## Geometry shaders part 3

Transform feedback, is one of the tools of the trade not often discussed on the net, in fact i couldn’t find a single tutorial, so i better write one. the essential function of this little feature is to enable you to do very complicated stuff in the geometry shader, stuff that would inevitably make things run slowly, or to assemble a vbo using tiny little parts and then save it to a buffer for later use, or for that matter constant use.

The most common use i would guess you would have for this is to take small patches of 64×64 quads and run it trough a series of algorithms to create a nice little dynamic terrain with plants and rocks without wasting to much shader resources doing it in real time, especially when it doesn’t change every frame. Which is preferable since it’s the shader resources are what keeps things fast and not the amount of geometry you have. It’s not limited to terrain though as it can be used to finalize any geometry at runtime.

Another use that’s been shown in numerous demos is marching cubes, its an algorithm that needs at least a couple of pages worth of lookup tables and complicated loops and branching statements, it definitely won’t run in any real time rendering any time soon, so here is a good place to use transform feedback, it allows you to run the algorithm on a small subset of the data each frame and thereby keeping the frame rate up.

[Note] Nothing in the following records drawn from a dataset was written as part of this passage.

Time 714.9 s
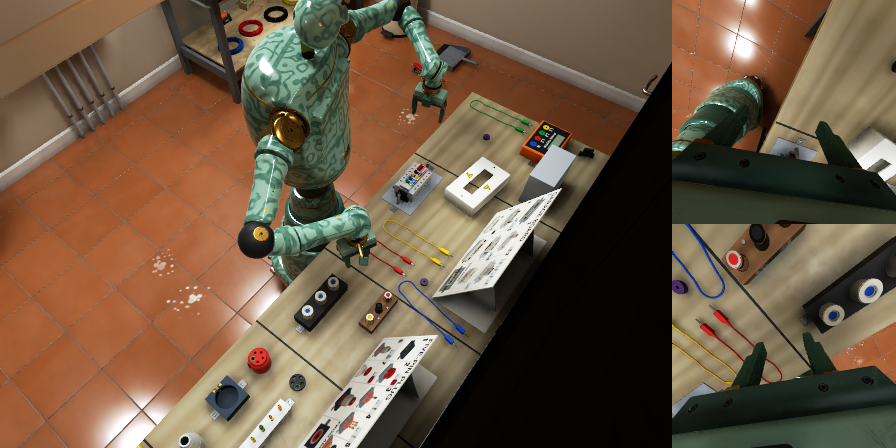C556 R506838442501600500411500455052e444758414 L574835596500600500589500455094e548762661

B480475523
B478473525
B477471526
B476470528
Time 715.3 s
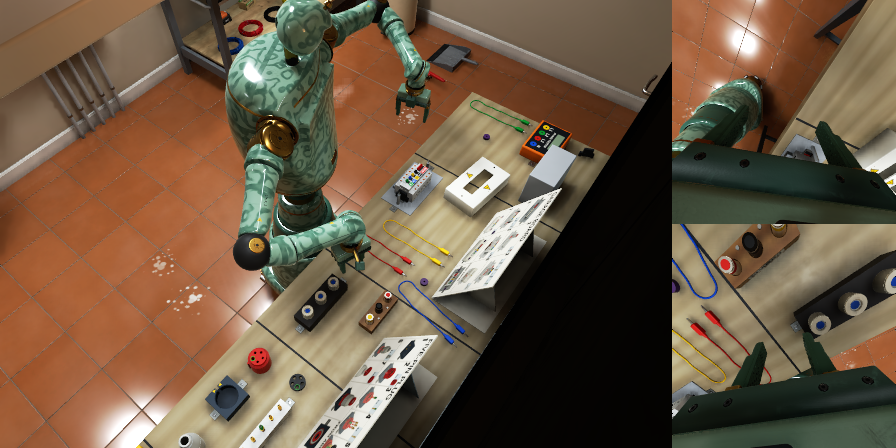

I am not going to do that today, that’s at least a couple of tutorials itself, but if you like then read “GPU gems 3” for inspiration.

What i am going to do is a simple fractal and more specifically a Koch curve and a dragon curve since both of them modifies each segment of the previous iteration instead of copying itself into itself like the “Barnsley Fern” fractal. While such a thing would be theoretically possible, it’s definitely not the easiest thing to do and thus not for this tutorial.

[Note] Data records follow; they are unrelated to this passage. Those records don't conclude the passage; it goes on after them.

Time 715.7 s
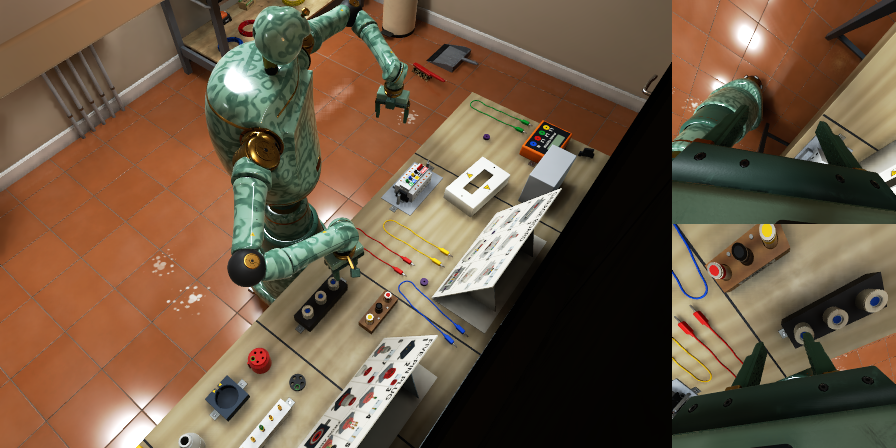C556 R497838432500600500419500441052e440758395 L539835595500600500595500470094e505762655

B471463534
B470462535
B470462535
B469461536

The Koch curve is pretty easy to construct, basically you take a segment of it remove the middle third and replace it with an equilateral triangle and repeat for each segment generated, this is easy enough to do with the gpu since it excels at the simple vector and matrix operations needed.

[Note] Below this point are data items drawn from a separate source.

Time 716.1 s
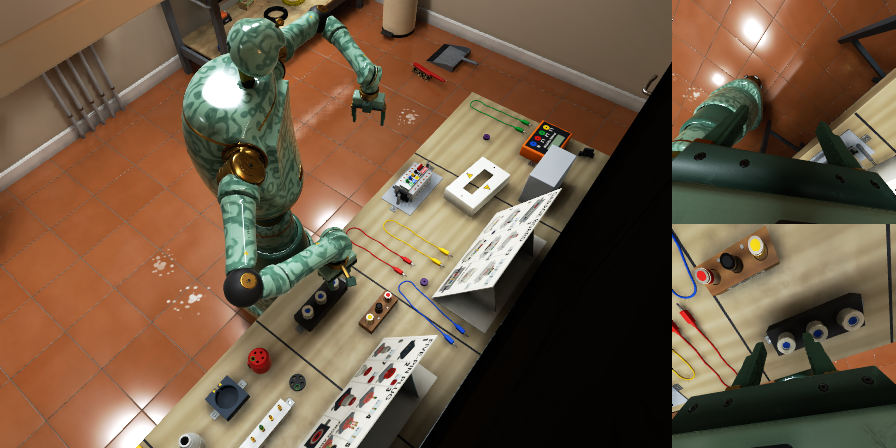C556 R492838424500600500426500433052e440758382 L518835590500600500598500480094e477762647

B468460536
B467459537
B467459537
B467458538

The finished result of which should look a little bit like this.

The tutorial is based on the first geometry tutorial so it’s good to look at that first, i modified it slightly to allow for multiple shader programs but it’s nothing major to worry about.

To acheve this fractal we first need to set up our buffers and vertex arrays, and i do say buffers as in many of them because we need to set up whats called a “ping pong” operation here and what that means is that for each iteration we set up one buffer to read from and one to write to and then swapping them once we are done. So we start with setting up the seed data, here it’s basically a line segment (the source code uses 3 to make a koch snowflake but it’s all the same)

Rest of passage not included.